El visor de luz azulada tililó antes de centrarse en la superficie cromada. Suspendido gracias a los pequeños repulsores en miniatura, la sonda se coló por una de las brechas del casco, abierta como la piel de una fruta seca y fue esquivando el amasijo de cables, plástico y metal del interior. Avanzando por el pasillo, se centró en un montón de escombros del que sobresalía un antebrazo humano con un par de anillos en su mano, totalmente inerte. Amplió el zoom, grabó, y realizó un viraje para seguir por el pasillo.

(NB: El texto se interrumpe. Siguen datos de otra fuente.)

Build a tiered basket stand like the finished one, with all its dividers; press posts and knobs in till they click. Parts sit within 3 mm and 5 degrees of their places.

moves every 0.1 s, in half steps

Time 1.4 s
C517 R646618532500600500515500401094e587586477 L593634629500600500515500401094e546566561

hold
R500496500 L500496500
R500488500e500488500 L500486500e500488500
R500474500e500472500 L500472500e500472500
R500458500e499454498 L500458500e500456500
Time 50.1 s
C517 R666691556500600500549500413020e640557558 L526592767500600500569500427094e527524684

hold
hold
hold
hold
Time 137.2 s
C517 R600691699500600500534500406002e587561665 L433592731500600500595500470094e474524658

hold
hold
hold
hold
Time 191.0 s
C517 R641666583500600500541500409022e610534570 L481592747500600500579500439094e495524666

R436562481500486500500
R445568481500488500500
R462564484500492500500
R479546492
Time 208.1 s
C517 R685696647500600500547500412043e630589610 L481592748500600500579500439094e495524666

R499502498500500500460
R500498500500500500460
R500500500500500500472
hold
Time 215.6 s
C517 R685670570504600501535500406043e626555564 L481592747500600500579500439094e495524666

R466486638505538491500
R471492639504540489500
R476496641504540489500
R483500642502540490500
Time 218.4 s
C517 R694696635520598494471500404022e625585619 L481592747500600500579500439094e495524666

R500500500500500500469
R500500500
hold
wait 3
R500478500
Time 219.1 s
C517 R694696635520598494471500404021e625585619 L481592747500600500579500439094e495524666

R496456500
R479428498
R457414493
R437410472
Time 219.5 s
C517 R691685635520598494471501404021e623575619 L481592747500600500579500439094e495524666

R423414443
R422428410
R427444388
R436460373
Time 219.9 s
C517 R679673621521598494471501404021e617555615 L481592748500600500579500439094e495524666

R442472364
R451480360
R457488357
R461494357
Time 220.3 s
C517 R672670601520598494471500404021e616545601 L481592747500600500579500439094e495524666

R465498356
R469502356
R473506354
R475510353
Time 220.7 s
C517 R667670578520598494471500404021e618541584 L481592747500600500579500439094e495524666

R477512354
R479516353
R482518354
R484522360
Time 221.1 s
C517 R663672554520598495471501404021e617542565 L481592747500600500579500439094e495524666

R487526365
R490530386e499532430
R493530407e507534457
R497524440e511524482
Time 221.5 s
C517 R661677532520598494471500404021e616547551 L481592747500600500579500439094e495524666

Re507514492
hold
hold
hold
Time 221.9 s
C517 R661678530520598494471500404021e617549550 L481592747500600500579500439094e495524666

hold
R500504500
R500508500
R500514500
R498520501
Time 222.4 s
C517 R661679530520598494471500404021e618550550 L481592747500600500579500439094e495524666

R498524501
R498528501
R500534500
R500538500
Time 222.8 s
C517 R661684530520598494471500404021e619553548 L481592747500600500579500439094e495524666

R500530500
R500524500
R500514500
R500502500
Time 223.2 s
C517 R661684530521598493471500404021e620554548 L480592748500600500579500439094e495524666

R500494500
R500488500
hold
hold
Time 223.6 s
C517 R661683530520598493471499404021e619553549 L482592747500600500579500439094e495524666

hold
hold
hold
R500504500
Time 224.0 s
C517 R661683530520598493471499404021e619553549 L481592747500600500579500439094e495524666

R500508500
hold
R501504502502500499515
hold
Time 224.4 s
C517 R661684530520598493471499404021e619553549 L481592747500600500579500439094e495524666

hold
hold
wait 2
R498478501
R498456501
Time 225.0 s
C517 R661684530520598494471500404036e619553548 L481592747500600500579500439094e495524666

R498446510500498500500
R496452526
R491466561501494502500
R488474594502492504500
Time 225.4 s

El corredor desembocaba en una sala llena de paneles movidos y destrozados. Los pulsadores de los controles aún se distinguían a pesar de la tenue neblina causada por el humo y el omnipresente ozono. La sonda estuvo apunto de perder su antena derecha al pasar por debajo de una columna de cables semiderrumbada. Tras ella, un cuerpo tendido en el suelo, con una especie de chaquetón de solapas altas yacía con una mano apoyada en la base de uno de los asientos. Un reguero de sangre surgía de su sien, manchando su pelo moreno. Pasó a modo doppler y detectó aún latidos, débiles pero continuos, en el cuerpo. Marcó y siguió con la inspección.
Sentados en los puestos de conducción de la sala, otros dos cuerpos reposaban en posturas que denotaban el furioso aterrizaje. El primero, también con signos de vida, presentaba magulladuras en su rostro y una brecha en la mejilla al lado de su recortada perilla. El ocupante del otro puesto no corría tanta suerte: su uniforme de capitán de la compañía naviera, estaba ensartado por uno de los marcos del cuadro, haciéndole mantener una posición y un rictus que parecía que aún estuviese pilotando la nave.
La sonda volvió por el camino y revoloteó alrededor del pecio. Varias más ya estaban zumbando por los alrededores emitiendo señales hacia la base de la compañía prospectora que había captado la señal de emergencia y marcó el tiempo del crono desde la misma: una hora, dos minutos y veintitrés segundos desde el fallo en el salto.